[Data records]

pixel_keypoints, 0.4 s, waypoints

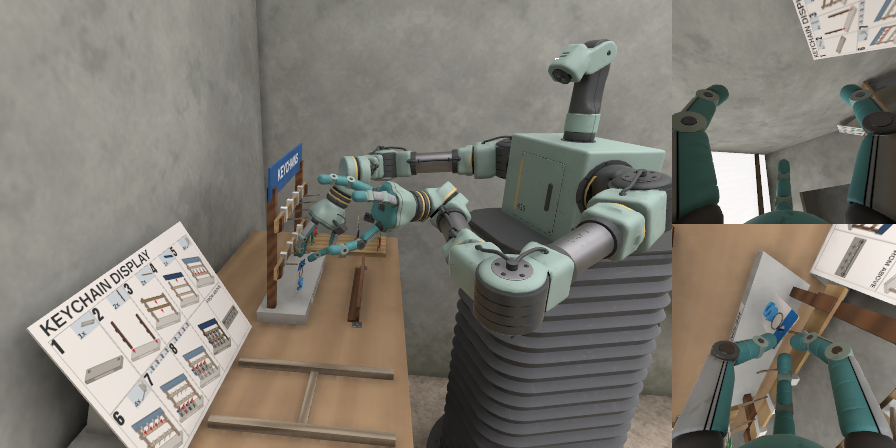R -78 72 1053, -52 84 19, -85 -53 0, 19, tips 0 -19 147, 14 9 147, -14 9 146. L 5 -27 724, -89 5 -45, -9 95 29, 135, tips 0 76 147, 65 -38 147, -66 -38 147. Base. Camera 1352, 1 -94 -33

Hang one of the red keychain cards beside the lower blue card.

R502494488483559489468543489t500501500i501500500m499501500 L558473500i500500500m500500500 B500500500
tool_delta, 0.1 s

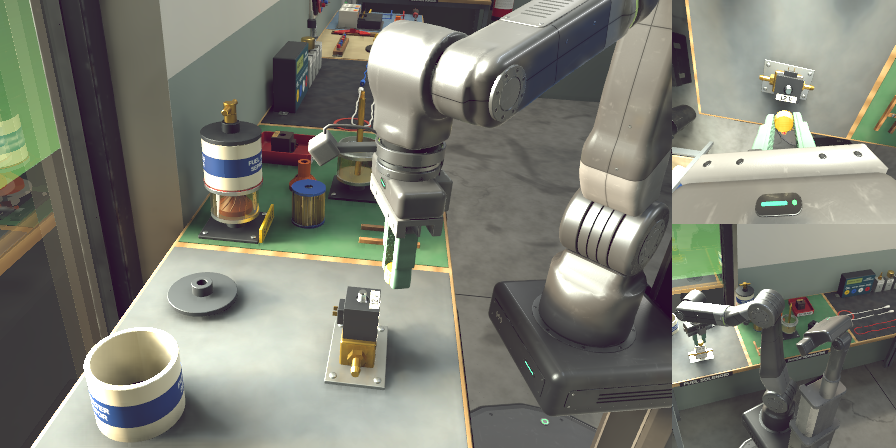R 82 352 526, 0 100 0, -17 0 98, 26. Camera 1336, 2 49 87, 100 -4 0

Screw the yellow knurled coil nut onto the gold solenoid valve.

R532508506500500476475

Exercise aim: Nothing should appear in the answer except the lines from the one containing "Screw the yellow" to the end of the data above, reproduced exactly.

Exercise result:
Screw the yellow knurled coil nut onto the gold solenoid valve.

R532508506500500476475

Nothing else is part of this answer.